In translating Kingdoms in Peril, Milburn primarily eschews literal translation in favour of a free style that, besides keeping the text's flow fluent and natural, works well for this novel: Feng's novel is full of allusions and references to characters and plots in other (usually untranslated) chapters that, were the translation literal, would require footnotes. Because the original novel contains multiple narrative threads and the translated storylines are taken from multiple chapters, the translator sometimes summarizes the original text's transitions between narratives, a method that echoes Feng's own invention of characters and plots to fill gaps in his historical sources. The translation also offers glimpses of the novel's original form by quoting poems, including Feng's explanations of difficult terms, and using couplets for many of the chapter titles that are imitations, if not translations, of the original.

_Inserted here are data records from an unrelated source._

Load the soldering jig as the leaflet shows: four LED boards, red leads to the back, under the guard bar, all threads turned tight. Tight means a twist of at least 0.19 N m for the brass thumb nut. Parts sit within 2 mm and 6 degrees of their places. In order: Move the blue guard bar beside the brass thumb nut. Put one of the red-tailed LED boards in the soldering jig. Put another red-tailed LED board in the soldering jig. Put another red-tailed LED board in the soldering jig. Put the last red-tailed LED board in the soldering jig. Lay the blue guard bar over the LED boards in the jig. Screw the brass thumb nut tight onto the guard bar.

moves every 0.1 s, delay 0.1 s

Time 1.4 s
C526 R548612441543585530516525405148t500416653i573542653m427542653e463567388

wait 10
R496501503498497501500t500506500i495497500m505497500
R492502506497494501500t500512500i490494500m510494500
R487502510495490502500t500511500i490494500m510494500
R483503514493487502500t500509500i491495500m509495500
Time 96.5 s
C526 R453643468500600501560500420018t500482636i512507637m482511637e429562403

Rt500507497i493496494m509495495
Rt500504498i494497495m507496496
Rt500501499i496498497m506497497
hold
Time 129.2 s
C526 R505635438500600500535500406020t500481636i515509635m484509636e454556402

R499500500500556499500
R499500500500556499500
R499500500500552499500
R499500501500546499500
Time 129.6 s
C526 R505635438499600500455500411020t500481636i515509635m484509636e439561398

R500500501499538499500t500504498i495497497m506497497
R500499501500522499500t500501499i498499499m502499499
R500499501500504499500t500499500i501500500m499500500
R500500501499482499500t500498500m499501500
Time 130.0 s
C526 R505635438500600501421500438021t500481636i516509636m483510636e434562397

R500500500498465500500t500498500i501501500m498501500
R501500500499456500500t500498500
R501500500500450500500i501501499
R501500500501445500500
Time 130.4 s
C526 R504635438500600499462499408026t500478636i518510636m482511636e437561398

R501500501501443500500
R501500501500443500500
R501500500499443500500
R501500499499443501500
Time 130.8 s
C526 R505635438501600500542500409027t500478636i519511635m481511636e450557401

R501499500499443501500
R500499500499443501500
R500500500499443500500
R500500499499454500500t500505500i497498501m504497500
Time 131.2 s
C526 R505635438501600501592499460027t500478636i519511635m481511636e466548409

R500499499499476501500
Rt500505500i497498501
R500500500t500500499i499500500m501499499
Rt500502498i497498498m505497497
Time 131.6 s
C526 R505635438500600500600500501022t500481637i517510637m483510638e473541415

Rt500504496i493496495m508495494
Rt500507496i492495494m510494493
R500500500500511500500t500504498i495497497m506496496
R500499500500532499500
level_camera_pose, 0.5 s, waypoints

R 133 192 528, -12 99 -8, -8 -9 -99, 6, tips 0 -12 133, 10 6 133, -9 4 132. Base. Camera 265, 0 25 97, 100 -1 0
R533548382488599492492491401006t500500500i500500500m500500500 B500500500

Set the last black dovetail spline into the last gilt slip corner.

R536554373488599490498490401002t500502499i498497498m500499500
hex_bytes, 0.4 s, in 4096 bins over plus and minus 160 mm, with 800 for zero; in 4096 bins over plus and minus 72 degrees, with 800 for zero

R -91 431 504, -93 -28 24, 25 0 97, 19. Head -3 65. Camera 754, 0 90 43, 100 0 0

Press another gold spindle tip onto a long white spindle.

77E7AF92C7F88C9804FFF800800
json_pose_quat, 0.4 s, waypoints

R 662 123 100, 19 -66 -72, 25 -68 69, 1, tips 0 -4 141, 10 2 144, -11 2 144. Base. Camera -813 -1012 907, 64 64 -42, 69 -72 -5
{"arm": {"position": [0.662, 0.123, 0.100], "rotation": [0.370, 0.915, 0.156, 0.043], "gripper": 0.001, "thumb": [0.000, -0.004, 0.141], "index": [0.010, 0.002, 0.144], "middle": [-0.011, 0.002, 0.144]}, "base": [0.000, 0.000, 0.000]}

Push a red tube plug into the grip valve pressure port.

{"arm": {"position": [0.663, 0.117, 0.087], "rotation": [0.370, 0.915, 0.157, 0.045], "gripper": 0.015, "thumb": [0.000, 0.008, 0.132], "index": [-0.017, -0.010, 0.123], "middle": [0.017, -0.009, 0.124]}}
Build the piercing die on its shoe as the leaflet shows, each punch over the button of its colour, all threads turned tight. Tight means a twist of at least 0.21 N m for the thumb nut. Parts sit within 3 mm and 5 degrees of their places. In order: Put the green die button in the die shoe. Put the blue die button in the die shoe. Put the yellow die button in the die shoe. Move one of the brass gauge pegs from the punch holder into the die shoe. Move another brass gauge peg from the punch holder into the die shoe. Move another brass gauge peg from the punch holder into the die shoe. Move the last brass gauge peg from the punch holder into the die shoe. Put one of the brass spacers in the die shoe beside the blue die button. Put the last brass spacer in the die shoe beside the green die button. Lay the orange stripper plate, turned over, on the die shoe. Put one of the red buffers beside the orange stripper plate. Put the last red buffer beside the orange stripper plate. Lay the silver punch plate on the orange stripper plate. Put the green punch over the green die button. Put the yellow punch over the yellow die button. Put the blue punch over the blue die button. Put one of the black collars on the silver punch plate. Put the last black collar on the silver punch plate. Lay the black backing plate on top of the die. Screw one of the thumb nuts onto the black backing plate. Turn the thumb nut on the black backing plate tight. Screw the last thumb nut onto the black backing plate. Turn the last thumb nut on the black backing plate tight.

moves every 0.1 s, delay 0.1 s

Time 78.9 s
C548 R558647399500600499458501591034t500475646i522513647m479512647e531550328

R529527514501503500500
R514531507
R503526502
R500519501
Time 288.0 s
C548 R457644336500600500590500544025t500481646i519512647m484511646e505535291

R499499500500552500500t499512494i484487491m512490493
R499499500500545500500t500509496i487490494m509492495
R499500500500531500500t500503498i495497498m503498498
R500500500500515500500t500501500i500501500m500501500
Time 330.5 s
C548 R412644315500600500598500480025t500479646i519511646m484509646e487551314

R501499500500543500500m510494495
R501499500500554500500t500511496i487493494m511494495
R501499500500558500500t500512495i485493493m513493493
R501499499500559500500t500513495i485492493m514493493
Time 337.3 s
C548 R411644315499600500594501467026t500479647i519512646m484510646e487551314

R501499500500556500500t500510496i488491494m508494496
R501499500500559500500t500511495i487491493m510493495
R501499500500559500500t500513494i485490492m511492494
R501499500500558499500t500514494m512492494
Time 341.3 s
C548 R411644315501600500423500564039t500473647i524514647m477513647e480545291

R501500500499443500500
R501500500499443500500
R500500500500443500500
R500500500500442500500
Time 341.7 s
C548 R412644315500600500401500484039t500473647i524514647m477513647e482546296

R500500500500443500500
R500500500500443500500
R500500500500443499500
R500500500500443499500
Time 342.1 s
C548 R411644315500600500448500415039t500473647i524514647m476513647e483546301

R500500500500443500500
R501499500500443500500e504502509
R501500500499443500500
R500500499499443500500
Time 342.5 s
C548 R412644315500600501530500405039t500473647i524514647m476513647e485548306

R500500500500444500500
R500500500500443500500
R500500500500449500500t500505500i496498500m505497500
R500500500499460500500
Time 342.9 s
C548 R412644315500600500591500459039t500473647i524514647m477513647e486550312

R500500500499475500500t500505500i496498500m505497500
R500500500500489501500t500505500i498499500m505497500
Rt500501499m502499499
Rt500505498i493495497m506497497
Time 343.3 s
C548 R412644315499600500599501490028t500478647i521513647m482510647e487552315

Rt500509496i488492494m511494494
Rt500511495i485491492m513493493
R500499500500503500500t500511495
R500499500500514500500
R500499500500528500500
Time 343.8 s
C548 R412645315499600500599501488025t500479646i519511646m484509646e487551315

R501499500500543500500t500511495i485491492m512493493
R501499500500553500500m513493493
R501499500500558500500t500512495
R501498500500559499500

Though the translation is generally of very high quality, it contains several small errors. For instance, in one poem (p. 72), fendai (粉黛) is translated as the colours of “the beacon fires”, though it should refer to Queen Bao, the femme fatale of the dynasty: literally face powder and eyebrow pigment, fendai is used as a metonymy for imperial consorts in many poems. Another example is the title guojiu (國舅, “brother-in-law” of a lord or a king), which is translated as “Leader of the Nation” (p. 137). Some romanization of names is also confusing – the table of contents lists “Ai Lao” (p. vii) despite his appearance as “Lao Ai” in the story (p. 303) – and there are several mistakes in the romanization of characters’ names, such as Zhao “Xi” rather than “Su” (p. 120). It is also regrettable that Milburn does not address how Feng reconciles inconsistencies among his sources or her reasons for selecting these nine stories from the text's forty or fifty. None of this, however, keeps Kingdoms in Peril from being a fluent, pleasant translation equipped with a helpful introduction. For readers who enjoy fascinating historical novels and researchers interested in Feng Menglong or late imperial Chinese literature generally, Kingdoms in Peril is a must-have.